Update documentation.

articles/item_strings.md

@@ -0,0 +1,55 @@
+## Item Strings
+
+Item strings provide a simple grammar for defining items that act on the terms which represent the player's permanent abilities and progression. Item strings consist of primitive effects, which can be chained together and controlled via conditionals depending on current progression. The primitive effects are:
+- Addition assignment `+=` (`Term += Int`) and increment (`Term++`, equivalent to `Term += 1`), which add the specified amount to the term.
+- Max assignment `=/` (`Term =/ Int`), which raises the term to the specified value if it is below that value.
+
+Effects can be combined via 
+- Conditional `=>` (`Bool => Effect`), which performs the effect if the bool test evaluates true. The bool test should be standard logic, wrapped in backticks.
+- Chaining (`Effect >> Effect`), which performs the effects in sequence.

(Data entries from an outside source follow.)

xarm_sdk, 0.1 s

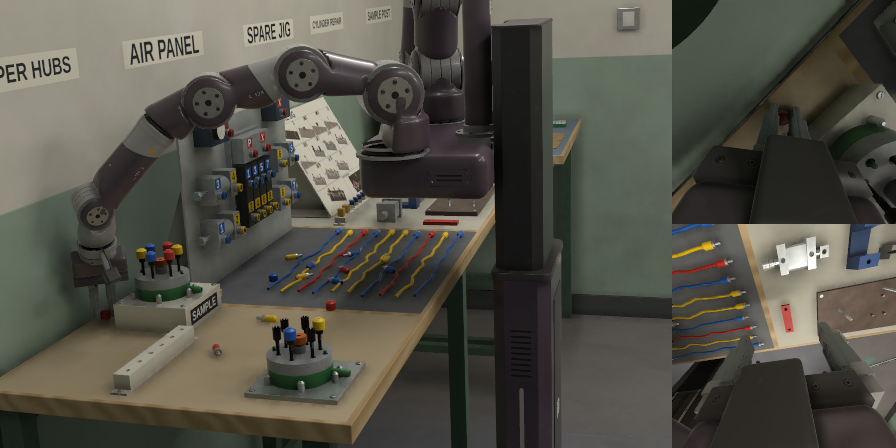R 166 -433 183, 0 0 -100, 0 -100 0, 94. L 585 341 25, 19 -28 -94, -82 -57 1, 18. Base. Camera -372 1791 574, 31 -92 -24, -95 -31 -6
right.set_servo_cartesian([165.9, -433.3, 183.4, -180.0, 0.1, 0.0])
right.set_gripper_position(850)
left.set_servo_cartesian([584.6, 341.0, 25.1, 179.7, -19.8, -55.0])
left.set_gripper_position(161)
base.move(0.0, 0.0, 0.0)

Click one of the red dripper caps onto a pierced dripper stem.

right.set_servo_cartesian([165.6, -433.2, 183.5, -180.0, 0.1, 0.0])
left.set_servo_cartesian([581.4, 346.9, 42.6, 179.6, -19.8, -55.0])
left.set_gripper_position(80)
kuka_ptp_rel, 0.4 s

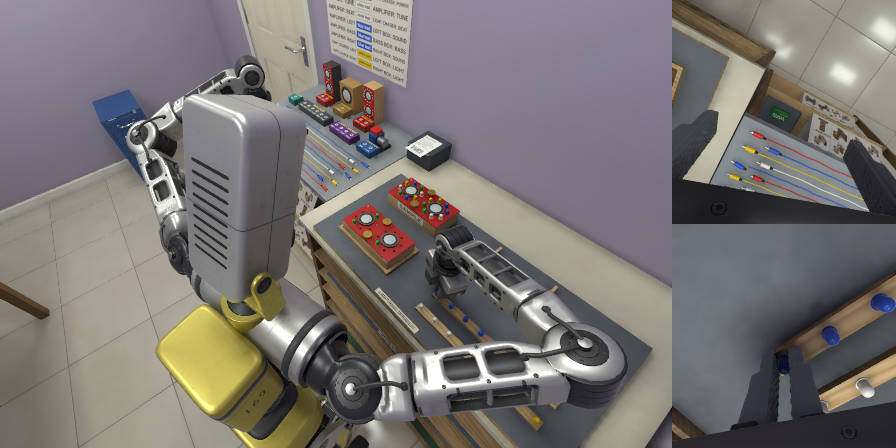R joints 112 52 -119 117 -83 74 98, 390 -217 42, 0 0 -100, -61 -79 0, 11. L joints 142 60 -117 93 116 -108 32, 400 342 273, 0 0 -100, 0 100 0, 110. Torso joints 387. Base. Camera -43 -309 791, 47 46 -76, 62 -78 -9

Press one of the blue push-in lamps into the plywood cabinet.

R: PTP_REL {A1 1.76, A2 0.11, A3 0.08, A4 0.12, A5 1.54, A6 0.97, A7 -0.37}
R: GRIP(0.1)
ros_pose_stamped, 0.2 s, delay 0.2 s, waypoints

+- Short-circuit chaining (`Effect >|> Effect`), which attempts to perform the first effect, and performs the second effect only if the first failed (e.g. if the first effect were a conditional and the bool test evaluated false).
+
+There are also a few miscellaneous meta-symbols.
+- Negation: a logic statement can be preceded by `!` to invert the test.
+- Reference expressions: `*` followed by text resolves to the effect of the item with that name. This can be used to introduce effects which cannot otherwise be expressed in terms of item strings.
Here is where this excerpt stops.